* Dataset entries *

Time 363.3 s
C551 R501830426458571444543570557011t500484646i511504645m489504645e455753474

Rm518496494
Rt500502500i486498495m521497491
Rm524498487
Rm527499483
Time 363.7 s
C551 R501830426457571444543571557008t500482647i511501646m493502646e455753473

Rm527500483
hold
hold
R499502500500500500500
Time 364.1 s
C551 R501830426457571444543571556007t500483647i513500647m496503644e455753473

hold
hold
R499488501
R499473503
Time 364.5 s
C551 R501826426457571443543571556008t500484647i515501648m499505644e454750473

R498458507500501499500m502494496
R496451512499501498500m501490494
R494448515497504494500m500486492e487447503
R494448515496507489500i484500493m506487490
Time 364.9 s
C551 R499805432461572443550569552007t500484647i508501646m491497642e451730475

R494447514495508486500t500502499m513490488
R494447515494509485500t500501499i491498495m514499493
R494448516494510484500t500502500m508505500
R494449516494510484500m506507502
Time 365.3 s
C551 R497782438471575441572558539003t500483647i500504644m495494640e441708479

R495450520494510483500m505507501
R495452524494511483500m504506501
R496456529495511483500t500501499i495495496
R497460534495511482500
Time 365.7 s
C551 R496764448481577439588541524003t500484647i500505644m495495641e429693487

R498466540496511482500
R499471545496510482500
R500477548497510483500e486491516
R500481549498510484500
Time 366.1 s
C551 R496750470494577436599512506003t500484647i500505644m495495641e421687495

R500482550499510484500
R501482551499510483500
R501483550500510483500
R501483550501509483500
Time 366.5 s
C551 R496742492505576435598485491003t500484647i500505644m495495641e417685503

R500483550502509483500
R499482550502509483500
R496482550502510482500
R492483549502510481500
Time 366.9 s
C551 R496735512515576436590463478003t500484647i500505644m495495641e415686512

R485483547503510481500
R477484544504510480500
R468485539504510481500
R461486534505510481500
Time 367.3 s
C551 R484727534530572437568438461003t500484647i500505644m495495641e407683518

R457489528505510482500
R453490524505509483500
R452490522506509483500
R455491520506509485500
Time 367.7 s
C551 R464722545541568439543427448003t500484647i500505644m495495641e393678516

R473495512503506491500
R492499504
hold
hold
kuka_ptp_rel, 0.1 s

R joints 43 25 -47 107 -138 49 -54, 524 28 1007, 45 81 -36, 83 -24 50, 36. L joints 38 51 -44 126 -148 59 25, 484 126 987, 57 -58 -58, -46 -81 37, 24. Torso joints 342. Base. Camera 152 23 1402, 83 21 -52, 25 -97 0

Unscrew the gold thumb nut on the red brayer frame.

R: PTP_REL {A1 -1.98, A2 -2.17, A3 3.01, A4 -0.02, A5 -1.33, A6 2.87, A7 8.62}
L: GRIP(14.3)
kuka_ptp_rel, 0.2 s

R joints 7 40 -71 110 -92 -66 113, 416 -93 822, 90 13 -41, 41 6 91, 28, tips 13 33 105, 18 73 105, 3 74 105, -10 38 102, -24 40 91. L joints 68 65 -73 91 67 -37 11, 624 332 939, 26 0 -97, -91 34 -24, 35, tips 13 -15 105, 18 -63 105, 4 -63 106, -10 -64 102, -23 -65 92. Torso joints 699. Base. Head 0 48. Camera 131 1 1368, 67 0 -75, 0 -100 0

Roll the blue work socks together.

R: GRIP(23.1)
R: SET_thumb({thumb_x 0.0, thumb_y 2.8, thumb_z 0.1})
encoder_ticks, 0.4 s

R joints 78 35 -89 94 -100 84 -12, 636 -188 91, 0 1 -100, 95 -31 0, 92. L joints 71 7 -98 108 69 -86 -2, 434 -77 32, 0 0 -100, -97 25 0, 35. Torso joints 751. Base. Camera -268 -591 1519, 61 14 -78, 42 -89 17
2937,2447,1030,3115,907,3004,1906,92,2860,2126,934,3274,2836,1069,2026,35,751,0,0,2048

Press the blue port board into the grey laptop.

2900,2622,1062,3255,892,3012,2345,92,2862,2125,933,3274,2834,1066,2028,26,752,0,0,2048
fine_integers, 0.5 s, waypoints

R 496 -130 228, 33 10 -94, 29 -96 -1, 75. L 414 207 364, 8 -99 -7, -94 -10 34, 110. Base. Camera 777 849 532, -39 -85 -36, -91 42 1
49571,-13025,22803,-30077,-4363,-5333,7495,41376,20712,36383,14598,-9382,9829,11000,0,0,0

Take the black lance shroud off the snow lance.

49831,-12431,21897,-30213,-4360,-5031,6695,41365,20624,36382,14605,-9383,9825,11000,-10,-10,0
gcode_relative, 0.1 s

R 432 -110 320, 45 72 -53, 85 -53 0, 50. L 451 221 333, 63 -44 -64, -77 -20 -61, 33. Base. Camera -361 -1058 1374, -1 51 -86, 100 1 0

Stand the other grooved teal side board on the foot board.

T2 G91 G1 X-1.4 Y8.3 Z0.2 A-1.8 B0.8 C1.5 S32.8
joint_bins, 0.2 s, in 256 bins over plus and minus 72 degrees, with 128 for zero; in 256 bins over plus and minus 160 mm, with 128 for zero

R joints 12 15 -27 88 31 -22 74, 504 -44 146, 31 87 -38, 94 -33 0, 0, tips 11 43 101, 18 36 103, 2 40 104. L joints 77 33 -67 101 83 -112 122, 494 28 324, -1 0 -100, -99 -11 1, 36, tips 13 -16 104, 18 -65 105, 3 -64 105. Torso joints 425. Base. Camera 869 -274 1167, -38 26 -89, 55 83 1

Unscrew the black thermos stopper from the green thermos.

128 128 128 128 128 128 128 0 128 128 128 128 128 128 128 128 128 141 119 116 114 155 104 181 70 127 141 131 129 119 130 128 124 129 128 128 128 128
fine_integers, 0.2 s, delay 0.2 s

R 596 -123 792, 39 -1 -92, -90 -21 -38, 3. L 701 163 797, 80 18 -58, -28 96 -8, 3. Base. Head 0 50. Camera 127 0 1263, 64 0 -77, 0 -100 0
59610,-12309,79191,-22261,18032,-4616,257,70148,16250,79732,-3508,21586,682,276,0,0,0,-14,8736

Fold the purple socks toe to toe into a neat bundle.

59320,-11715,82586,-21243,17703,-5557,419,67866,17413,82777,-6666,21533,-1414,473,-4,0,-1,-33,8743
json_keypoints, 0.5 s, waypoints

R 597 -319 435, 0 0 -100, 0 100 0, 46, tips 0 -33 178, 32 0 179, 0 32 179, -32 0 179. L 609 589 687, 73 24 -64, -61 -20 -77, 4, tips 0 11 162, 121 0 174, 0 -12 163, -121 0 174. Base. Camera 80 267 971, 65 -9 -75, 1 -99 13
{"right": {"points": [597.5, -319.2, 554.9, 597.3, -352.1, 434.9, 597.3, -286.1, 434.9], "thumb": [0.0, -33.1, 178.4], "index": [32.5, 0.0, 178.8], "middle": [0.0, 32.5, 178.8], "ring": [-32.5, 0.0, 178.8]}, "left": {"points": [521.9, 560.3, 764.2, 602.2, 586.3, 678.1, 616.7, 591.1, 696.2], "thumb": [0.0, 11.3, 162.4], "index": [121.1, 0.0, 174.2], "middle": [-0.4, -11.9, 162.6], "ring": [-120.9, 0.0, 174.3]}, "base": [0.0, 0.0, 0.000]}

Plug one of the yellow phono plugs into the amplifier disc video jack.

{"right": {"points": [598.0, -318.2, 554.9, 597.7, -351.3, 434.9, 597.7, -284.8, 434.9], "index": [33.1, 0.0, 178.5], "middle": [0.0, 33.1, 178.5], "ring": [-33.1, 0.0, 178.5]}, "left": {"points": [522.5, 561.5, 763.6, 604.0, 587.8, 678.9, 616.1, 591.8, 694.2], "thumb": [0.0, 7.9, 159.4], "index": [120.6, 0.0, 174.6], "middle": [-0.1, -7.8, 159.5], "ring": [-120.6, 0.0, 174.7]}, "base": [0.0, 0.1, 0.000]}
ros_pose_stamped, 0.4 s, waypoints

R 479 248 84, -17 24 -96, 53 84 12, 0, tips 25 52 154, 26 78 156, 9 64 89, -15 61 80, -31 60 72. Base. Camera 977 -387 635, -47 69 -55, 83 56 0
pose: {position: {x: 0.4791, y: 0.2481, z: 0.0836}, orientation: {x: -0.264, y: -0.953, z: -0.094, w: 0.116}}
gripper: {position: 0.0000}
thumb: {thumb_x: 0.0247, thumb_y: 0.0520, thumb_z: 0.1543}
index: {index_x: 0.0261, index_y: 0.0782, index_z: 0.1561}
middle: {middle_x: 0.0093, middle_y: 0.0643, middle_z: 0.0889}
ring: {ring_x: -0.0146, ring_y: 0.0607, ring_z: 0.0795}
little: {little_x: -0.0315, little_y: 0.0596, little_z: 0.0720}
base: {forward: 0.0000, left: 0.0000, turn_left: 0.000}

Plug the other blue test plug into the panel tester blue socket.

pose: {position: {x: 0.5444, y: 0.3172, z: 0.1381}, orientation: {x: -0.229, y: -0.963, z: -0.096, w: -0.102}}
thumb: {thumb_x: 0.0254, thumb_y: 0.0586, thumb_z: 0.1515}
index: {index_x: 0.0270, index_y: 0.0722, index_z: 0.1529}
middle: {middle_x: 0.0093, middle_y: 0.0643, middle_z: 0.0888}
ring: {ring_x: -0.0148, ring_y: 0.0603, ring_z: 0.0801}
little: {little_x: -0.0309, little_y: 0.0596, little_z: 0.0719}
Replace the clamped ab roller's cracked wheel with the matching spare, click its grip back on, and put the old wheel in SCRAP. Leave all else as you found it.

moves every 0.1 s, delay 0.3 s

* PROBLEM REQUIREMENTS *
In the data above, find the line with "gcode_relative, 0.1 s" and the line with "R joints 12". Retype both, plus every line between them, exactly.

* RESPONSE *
gcode_relative, 0.1 s

R 432 -110 320, 45 72 -53, 85 -53 0, 50. L 451 221 333, 63 -44 -64, -77 -20 -61, 33. Base. Camera -361 -1058 1374, -1 51 -86, 100 1 0

Stand the other grooved teal side board on the foot board.

T2 G91 G1 X-1.4 Y8.3 Z0.2 A-1.8 B0.8 C1.5 S32.8
joint_bins, 0.2 s, in 256 bins over plus and minus 72 degrees, with 128 for zero; in 256 bins over plus and minus 160 mm, with 128 for zero

R joints 12 15 -27 88 31 -22 74, 504 -44 146, 31 87 -38, 94 -33 0, 0, tips 11 43 101, 18 36 103, 2 40 104. L joints 77 33 -67 101 83 -112 122, 494 28 324, -1 0 -100, -99 -11 1, 36, tips 13 -16 104, 18 -65 105, 3 -64 105. Torso joints 425. Base. Camera 869 -274 1167, -38 26 -89, 55 83 1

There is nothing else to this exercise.